1

I know there are many Q's about this issue.
I have read many of them.
I know that for performance in general it is better to use the high cardinality fields (most selective) first in the index.

having said that, I want to branch of a comment that was made in: Order of columns in a multi-column index in MySQL and make it an actual Q.

say that I save country id (low cardinality) and person id (high cardinality).
same person id can exist in several countries.

I sometimes need to retrieve all people from a country, and sometimes need to reach a specific person from a specific country.

For the country query I need an index on country or on that starts with country. but what about the second query?

Should I use a single index with country_id,person_id (which is sort of "wrong order of fields" cardinality wise) or add another index person_id,country_id and thus have two indexes - one for each of those queries?

How would that change if:
1) I also needed sometimes to reach all the people with the same person_id (regardless of country) ?
2) instead of country I had a hierarchy of continent,country,region,city,person ?

I don't know how much does it matter but if it does - assume the Q is about MySQL.

UPDATE 1
I am not sure I was clear enough...

Because I said that I will need to ask about all the people in a country ( i.e. ... where country_id=? ) it is obvious that I should have an index on country...

When I need to query on both country and person I can create a query like: ... where country_id=? and person_id=? and just extend the index to be (country_id,user_id) and use it for both queries, or I could leave the country index alone (for ... where country_id=? queries) and add a new (user_id,country_id) and write my two field queries as ... where person_id=? and country_id=? which is more efficient.

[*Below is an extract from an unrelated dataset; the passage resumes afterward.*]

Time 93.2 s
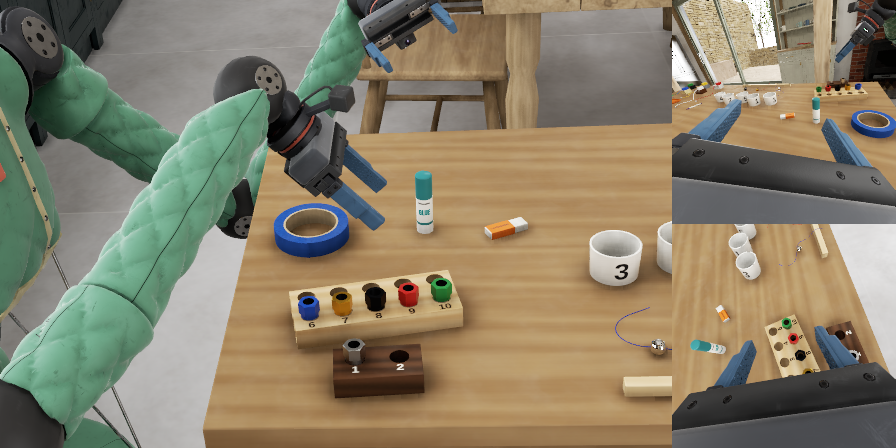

so option 1: single but less efficient (country_id,user_id) index querying for ... where country_id=? and person_id=? or ... where country_id=?

option 2: two indexes (country_id) index and (person_id,country_id) index for ... where country_id=? and ... where person_id=? and country_id=?

Having written this like this I also recognize that the second option also provides an answer to 1st Q variant where a ...where person_id=? query is also needed...

but still for the basic scenario - would you go with option 1 or 2 ... ?

Community
  • 1
  • 1
epeleg
  • 10,347
  • 17
  • 101
  • 151
  • What would the other join column be in that situation (change #2)? In general, no, the actual RDBMS doesn't matter too much here - the issue will affect all of them. Probably, you _will_ want both indices. Many optimizers will spit out information about desired indices - does it mention it? DBAs should monitor which indices are recommended/used and add/remove as appropriate. – Clockwork-Muse Apr 27 '14 at 10:01
  • re #2 consider a non normalized table that just has the said fields... – epeleg Apr 28 '14 at 11:07
  • 1
    The fact that you'd have all those columns in one table doesn't really change anything - you'd just have the indices cover the needed columns (the wider an index gets, the more specific it gets, and the less widely useful it is). If you write a query for everyone in a specific country, you (usually) want an index starting with `country_id`. If you write a query for everybody with the same `person_id`, you (usually) want an index starting on that column. You can probably get better help on [dba.se], especially on indexing strategy. – Clockwork-Muse Apr 28 '14 at 11:21
  • thanks for the link to DBA SE. I did not know it existed... – epeleg Apr 28 '14 at 12:19

1 Answers1

0

You can use a single index "country_id, person_id" only if you know the country id for both queries. MySQL will not use the index if you are only querying on person_id. An explaination of that is here: http://www.ovaistariq.net/17/mysql-indexes-multi-column-indexes-and-order-of-columns/

1) In the cases of a person_id only query a "country_id, person_id" index could not be used.

2) In the case of this type of query you could only use a index starting with continent, if you always were querying on this (otherwise the index would be ignored).

If you meet the above criteria such that one index would actually work for both queries, then I think it's fine to just have one - with the most selective first (assuming that applies to your queries).

If you do need two, I would only include in the index the fields that will be used (i.e. they are in your WHERE, ORDER BY or JOIN clauses). The cost of having unnecessary columns is slower updates and more memory (and disk) used for the index.

UPDATE 1

For the basic scenario I would go with option 1 as will be more space efficient which will save on the memory used for indexes, freeing it up for other indexes or page cache. If you did need a ... where person_id=? style query, option 2 would be a good solution to that.